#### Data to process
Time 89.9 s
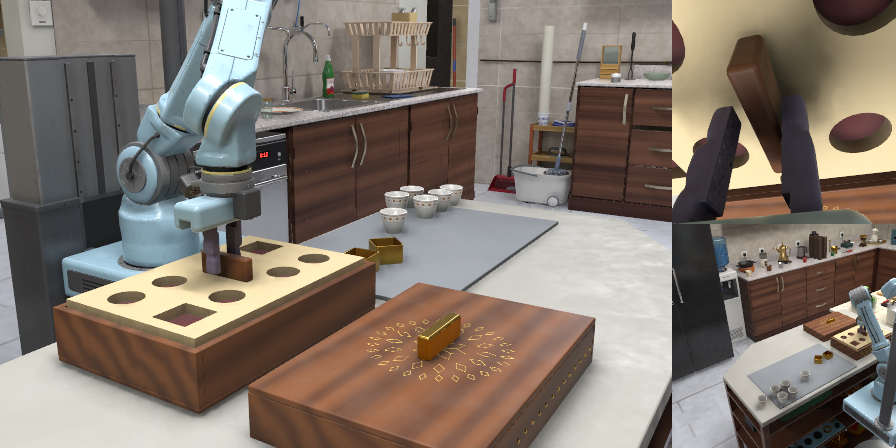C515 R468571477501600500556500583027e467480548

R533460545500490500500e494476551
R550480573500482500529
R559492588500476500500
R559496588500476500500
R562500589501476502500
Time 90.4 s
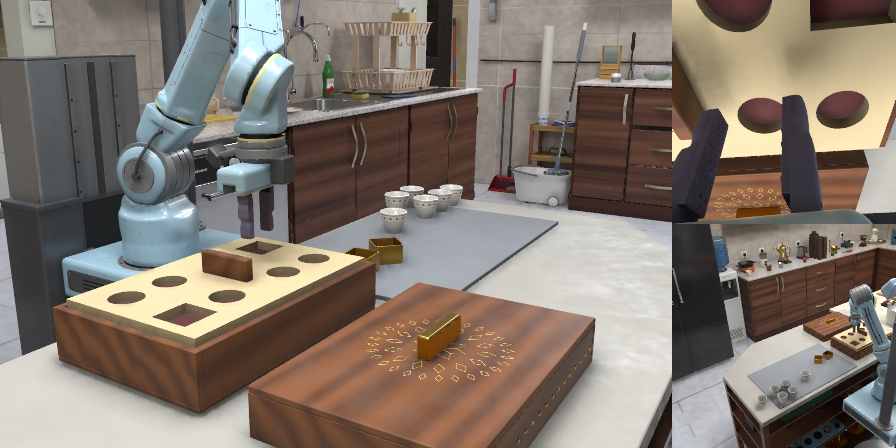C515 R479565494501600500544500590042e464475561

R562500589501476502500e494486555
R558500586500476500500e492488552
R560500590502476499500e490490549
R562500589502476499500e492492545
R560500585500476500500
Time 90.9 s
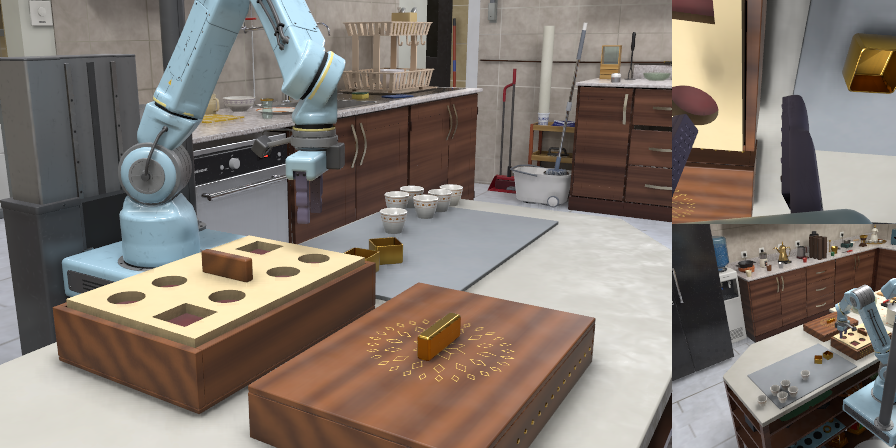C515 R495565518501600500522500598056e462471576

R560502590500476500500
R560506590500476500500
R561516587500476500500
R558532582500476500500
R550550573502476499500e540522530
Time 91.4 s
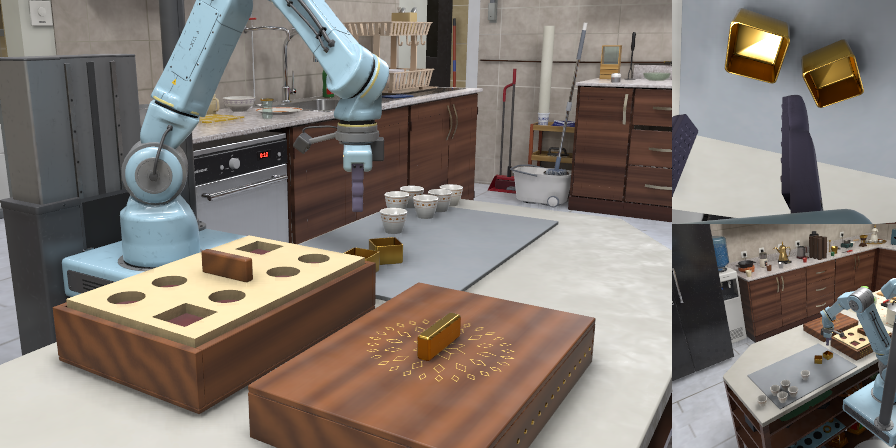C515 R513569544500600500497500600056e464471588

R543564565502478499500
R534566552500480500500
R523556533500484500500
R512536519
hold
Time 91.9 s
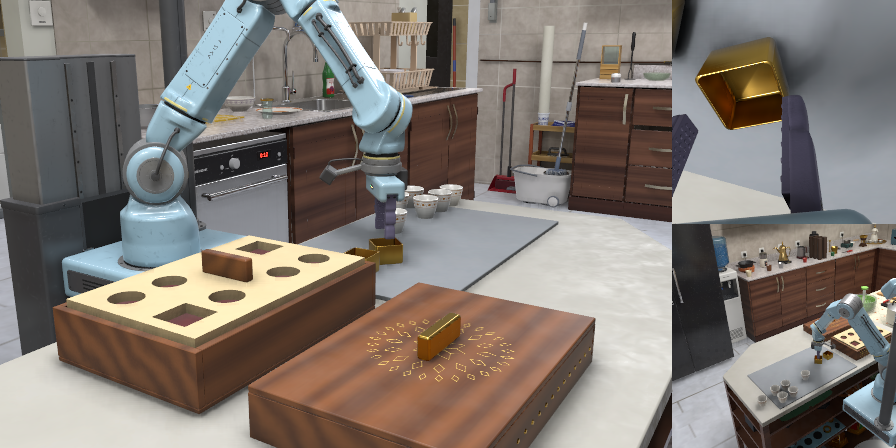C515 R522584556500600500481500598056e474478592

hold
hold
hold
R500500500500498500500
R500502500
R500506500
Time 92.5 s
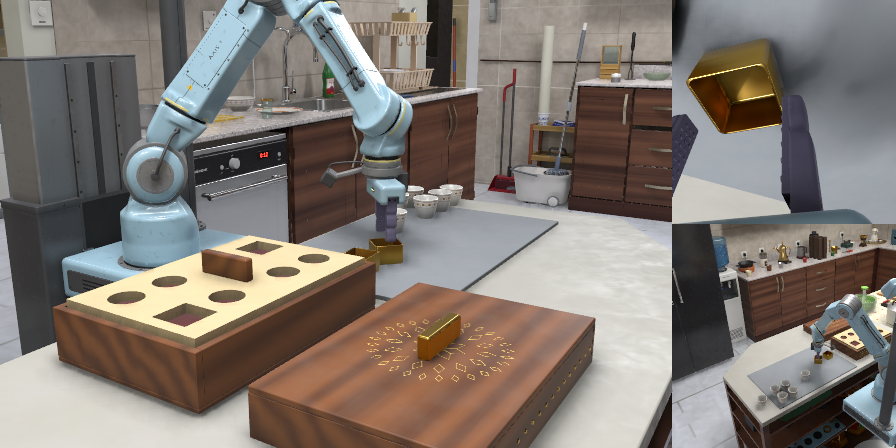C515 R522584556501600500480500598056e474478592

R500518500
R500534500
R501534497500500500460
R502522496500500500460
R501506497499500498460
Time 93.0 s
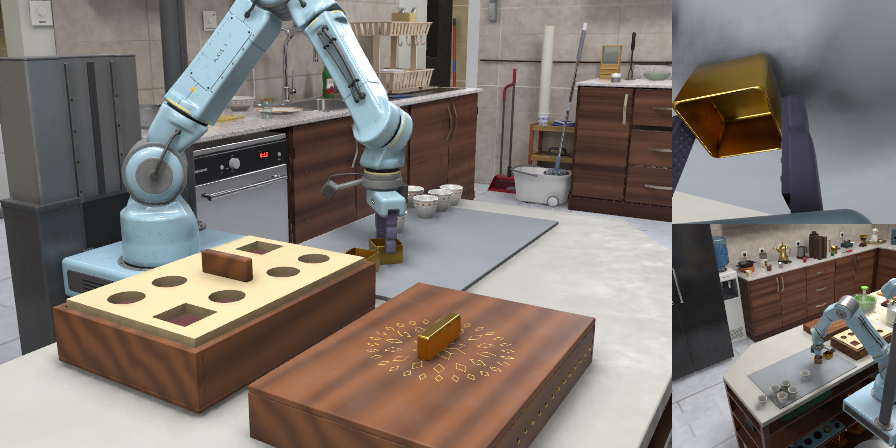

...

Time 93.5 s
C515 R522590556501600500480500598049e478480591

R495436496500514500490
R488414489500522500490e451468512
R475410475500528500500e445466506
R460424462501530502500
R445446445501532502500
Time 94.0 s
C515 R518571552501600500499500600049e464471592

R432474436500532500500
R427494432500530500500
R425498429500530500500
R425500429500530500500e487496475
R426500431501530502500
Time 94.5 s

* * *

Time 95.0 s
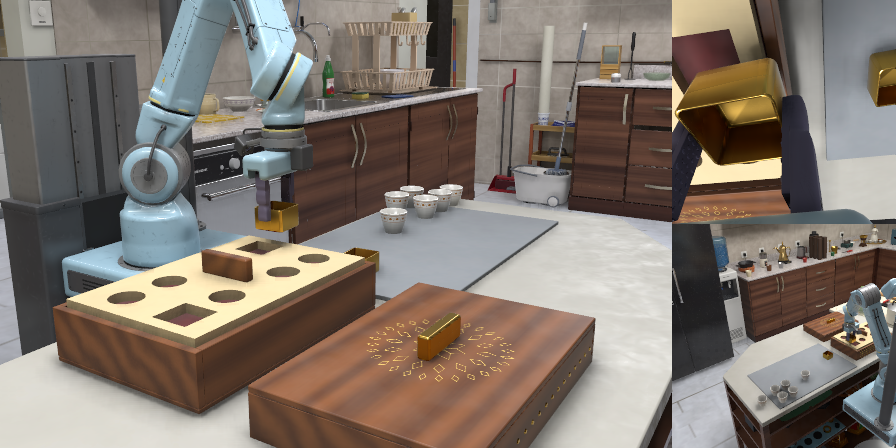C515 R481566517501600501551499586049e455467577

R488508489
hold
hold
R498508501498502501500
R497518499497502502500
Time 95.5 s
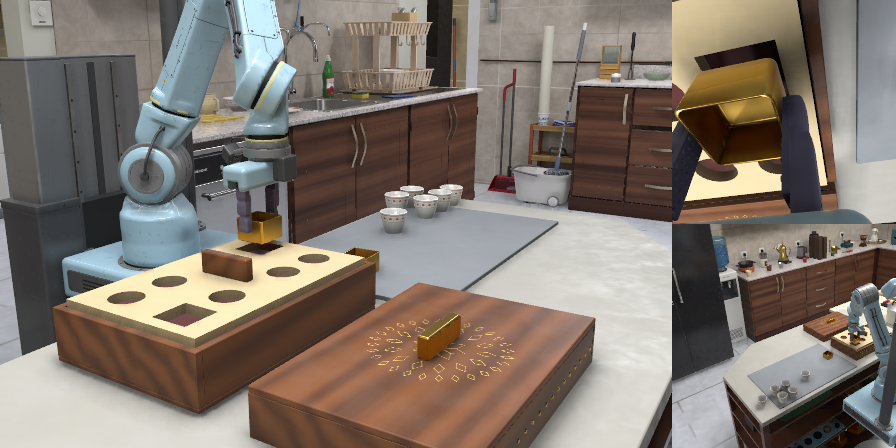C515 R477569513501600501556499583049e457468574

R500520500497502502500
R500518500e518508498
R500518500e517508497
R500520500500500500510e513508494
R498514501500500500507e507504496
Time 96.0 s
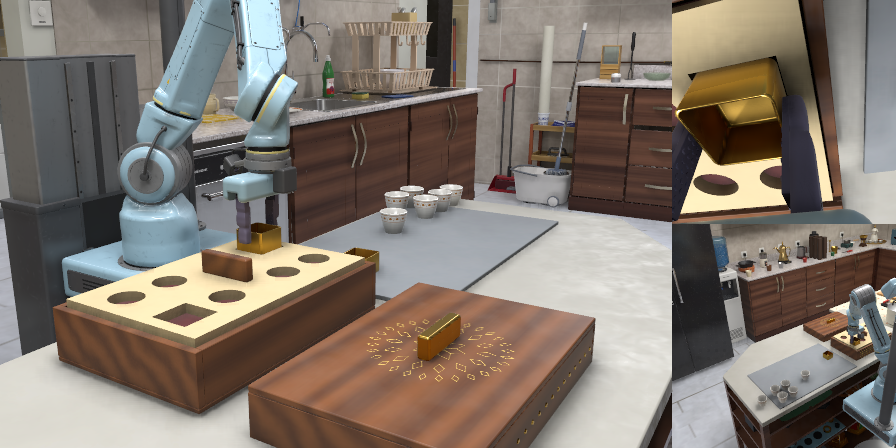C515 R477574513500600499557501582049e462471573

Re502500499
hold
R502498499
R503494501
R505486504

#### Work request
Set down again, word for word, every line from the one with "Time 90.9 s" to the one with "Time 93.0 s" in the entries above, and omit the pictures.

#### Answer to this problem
Time 90.9 s
C515 R495565518501600500522500598056e462471576

R560502590500476500500
R560506590500476500500
R561516587500476500500
R558532582500476500500
R550550573502476499500e540522530
Time 91.4 s
C515 R513569544500600500497500600056e464471588

R543564565502478499500
R534566552500480500500
R523556533500484500500
R512536519
hold
Time 91.9 s
C515 R522584556500600500481500598056e474478592

hold
hold
hold
R500500500500498500500
R500502500
R500506500
Time 92.5 s
C515 R522584556501600500480500598056e474478592

R500518500
R500534500
R501534497500500500460
R502522496500500500460
R501506497499500498460
Time 93.0 s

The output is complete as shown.